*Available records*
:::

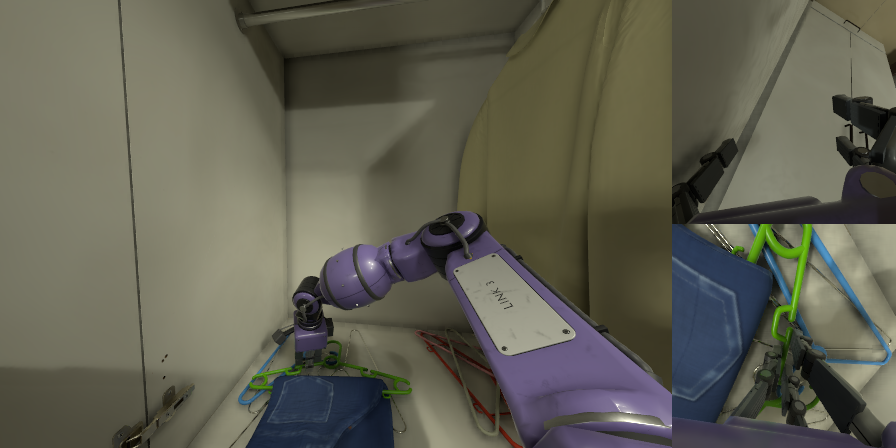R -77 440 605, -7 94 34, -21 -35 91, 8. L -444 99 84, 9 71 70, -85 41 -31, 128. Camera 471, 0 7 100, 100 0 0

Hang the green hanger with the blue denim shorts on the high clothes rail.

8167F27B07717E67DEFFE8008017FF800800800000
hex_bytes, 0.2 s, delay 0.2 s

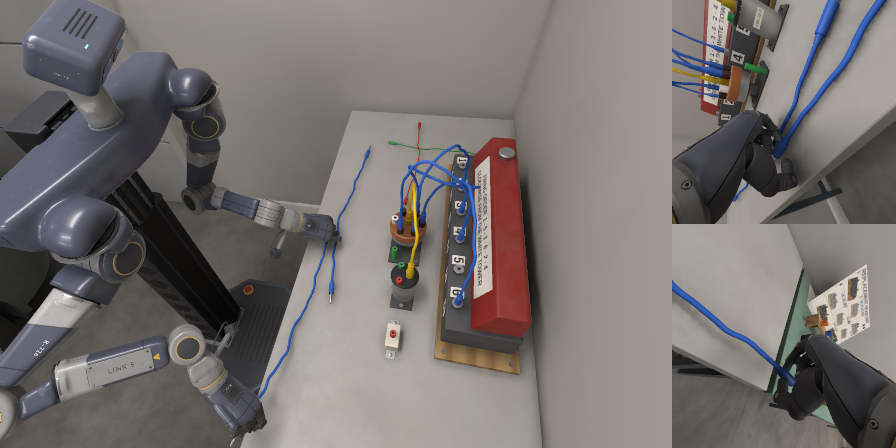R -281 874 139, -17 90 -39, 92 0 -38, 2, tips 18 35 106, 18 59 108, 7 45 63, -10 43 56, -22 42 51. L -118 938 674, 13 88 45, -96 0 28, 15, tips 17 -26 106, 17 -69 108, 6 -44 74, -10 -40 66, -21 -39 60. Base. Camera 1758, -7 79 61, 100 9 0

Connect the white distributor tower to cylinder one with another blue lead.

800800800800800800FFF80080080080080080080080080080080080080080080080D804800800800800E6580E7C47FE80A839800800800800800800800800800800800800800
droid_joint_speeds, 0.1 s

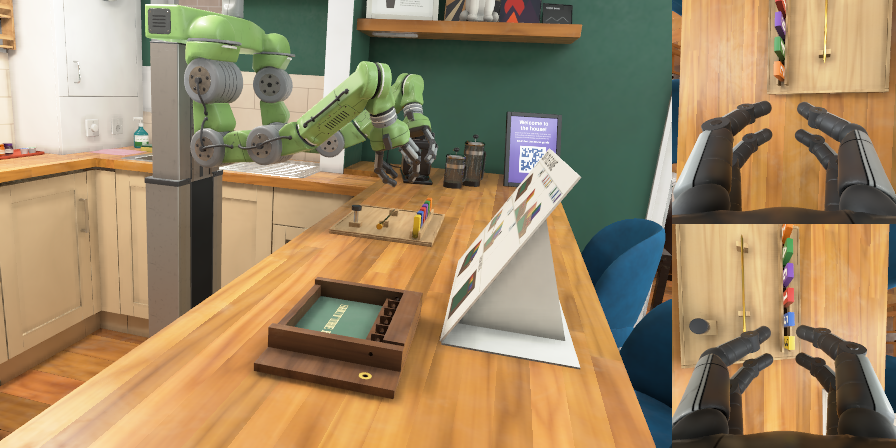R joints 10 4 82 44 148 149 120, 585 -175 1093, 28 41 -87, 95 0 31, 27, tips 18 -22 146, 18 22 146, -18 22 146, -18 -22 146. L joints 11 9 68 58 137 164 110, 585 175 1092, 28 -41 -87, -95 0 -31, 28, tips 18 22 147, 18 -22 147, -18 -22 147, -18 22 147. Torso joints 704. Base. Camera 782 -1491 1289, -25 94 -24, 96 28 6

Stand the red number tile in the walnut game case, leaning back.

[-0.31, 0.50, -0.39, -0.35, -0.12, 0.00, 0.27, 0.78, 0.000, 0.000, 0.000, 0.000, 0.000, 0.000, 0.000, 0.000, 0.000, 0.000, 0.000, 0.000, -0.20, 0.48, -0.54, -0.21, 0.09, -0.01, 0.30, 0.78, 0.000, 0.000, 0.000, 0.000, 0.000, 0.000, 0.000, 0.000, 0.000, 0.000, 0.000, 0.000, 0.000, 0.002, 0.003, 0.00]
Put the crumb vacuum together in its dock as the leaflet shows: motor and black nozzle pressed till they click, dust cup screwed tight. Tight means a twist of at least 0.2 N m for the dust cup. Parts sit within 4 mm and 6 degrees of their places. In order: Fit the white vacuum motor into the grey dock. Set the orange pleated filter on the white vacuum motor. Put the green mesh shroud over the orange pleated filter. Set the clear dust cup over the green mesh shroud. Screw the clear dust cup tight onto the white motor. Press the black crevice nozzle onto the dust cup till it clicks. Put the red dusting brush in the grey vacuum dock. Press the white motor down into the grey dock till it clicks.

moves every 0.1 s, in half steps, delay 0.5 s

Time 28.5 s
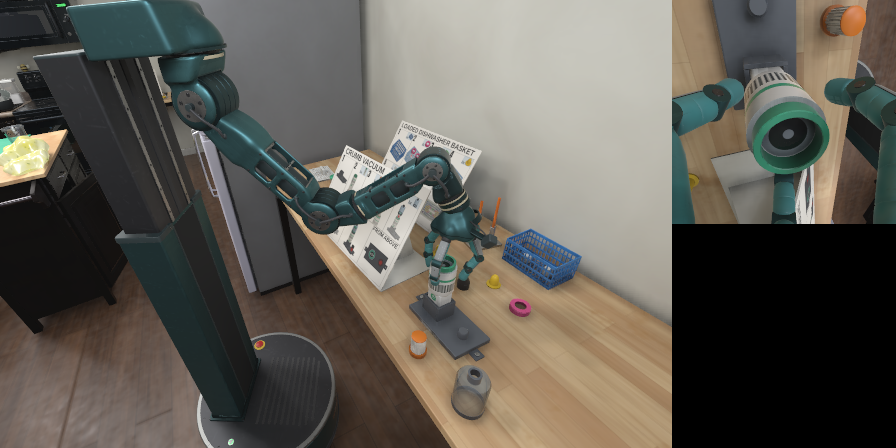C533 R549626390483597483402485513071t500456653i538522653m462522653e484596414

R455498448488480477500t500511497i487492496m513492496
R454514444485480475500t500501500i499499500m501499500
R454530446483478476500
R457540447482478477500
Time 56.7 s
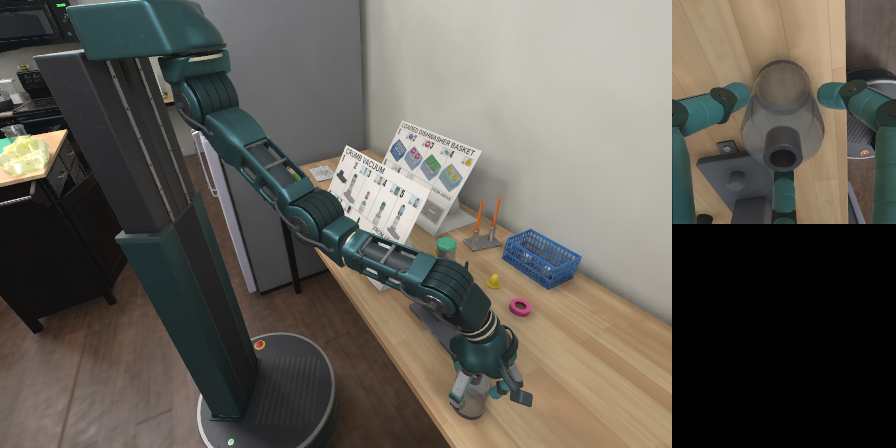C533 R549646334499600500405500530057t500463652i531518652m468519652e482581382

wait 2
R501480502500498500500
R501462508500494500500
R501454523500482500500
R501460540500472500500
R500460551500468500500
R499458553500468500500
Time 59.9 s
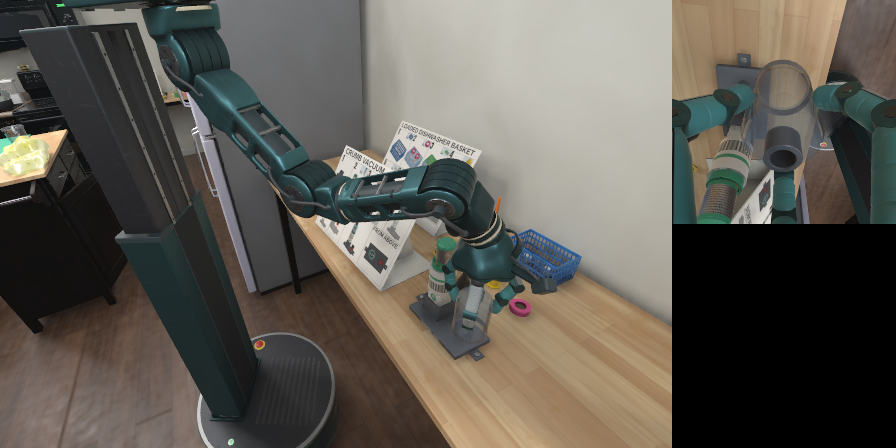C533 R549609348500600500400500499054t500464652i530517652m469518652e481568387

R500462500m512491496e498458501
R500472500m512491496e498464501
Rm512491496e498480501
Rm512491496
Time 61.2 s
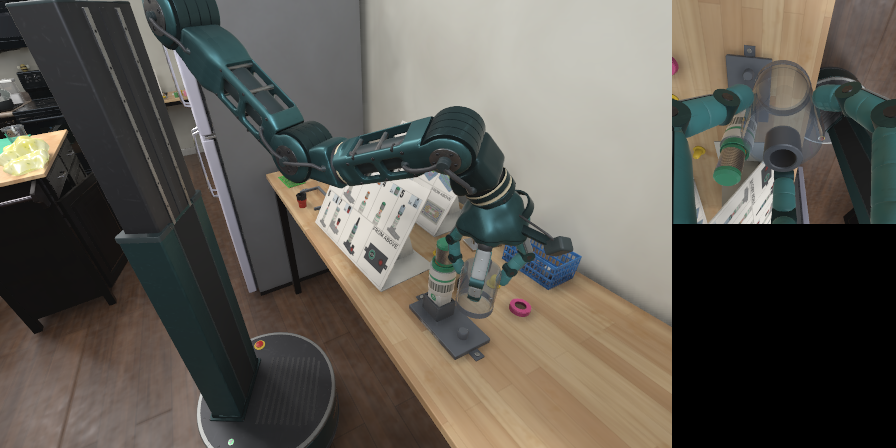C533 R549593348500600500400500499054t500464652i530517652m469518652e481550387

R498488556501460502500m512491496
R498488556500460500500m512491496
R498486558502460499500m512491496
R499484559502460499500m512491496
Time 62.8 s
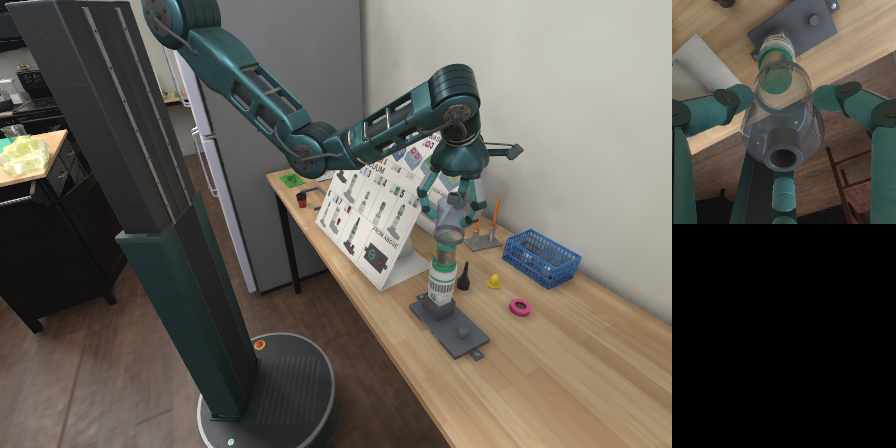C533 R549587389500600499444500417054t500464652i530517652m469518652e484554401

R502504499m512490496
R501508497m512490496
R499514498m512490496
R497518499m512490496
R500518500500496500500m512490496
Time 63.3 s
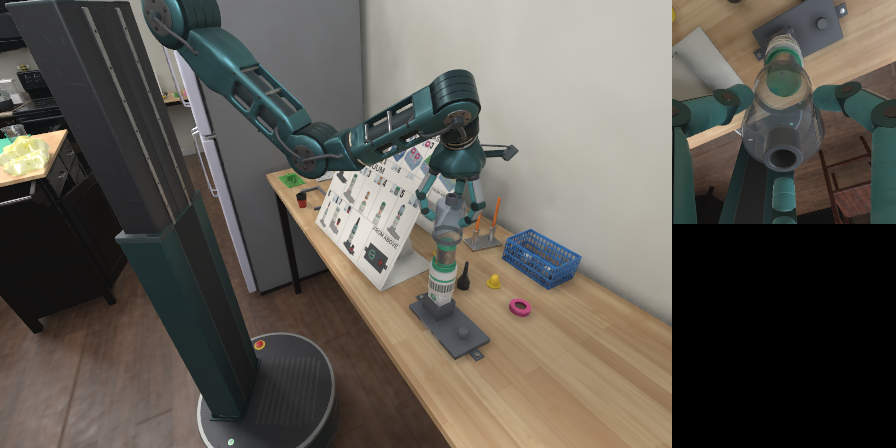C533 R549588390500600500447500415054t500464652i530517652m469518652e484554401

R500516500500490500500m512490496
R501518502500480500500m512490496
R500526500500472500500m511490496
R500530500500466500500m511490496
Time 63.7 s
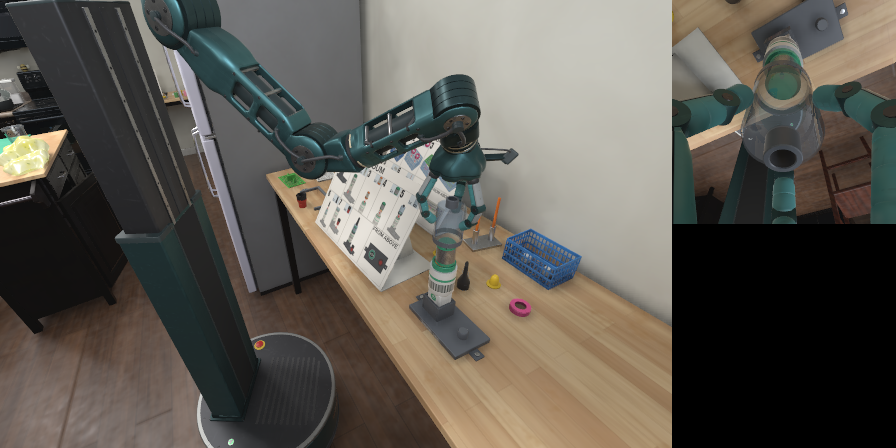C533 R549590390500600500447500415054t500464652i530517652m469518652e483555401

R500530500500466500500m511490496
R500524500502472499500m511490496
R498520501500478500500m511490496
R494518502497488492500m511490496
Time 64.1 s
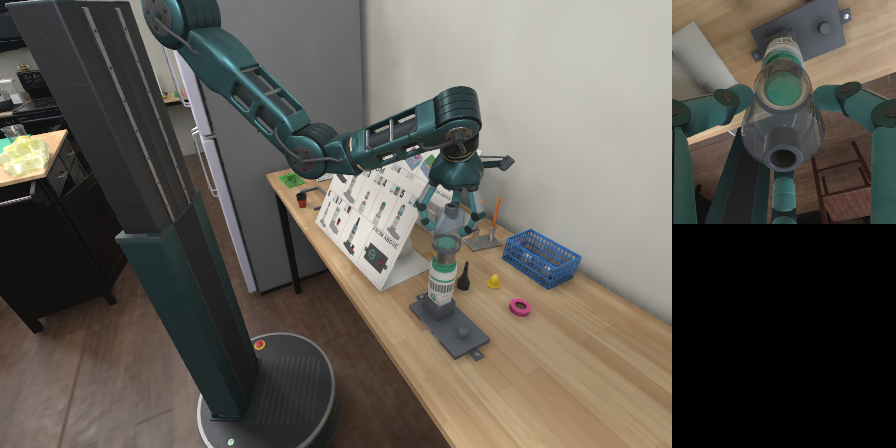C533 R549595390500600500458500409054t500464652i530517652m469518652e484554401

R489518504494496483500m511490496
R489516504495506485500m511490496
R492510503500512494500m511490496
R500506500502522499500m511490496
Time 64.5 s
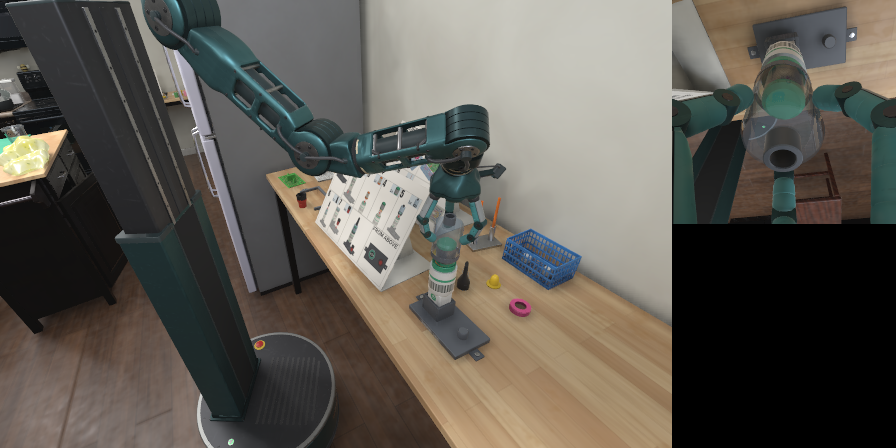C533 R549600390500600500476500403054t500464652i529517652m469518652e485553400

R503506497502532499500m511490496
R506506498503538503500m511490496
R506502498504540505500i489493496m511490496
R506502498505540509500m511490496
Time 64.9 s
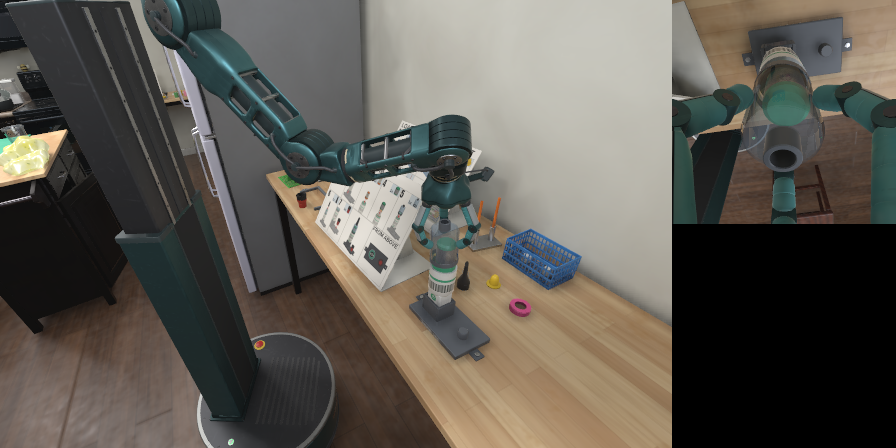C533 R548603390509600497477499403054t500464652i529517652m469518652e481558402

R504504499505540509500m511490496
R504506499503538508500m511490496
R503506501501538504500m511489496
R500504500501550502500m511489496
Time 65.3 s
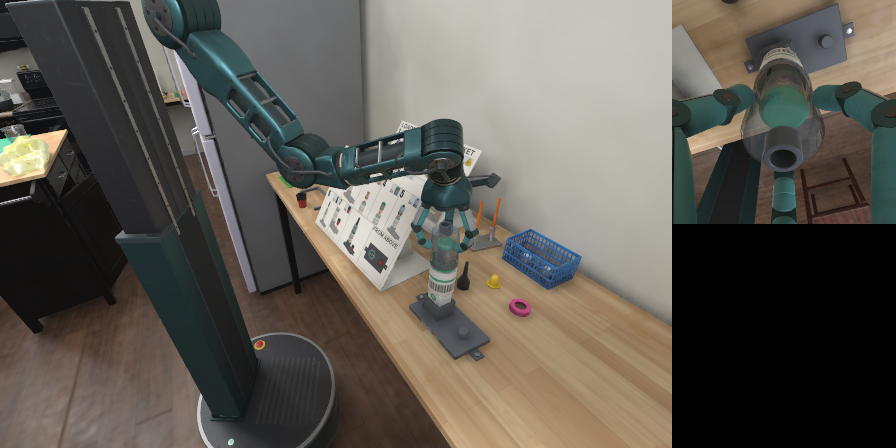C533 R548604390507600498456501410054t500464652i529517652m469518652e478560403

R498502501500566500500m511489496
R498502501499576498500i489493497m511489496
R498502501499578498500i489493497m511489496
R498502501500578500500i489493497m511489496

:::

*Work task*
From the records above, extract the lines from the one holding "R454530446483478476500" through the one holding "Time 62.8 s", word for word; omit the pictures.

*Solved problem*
R454530446483478476500
R457540447482478477500
Time 56.7 s
C533 R549646334499600500405500530057t500463652i531518652m468519652e482581382

wait 2
R501480502500498500500
R501462508500494500500
R501454523500482500500
R501460540500472500500
R500460551500468500500
R499458553500468500500
Time 59.9 s
C533 R549609348500600500400500499054t500464652i530517652m469518652e481568387

R500462500m512491496e498458501
R500472500m512491496e498464501
Rm512491496e498480501
Rm512491496
Time 61.2 s
C533 R549593348500600500400500499054t500464652i530517652m469518652e481550387

R498488556501460502500m512491496
R498488556500460500500m512491496
R498486558502460499500m512491496
R499484559502460499500m512491496
Time 62.8 s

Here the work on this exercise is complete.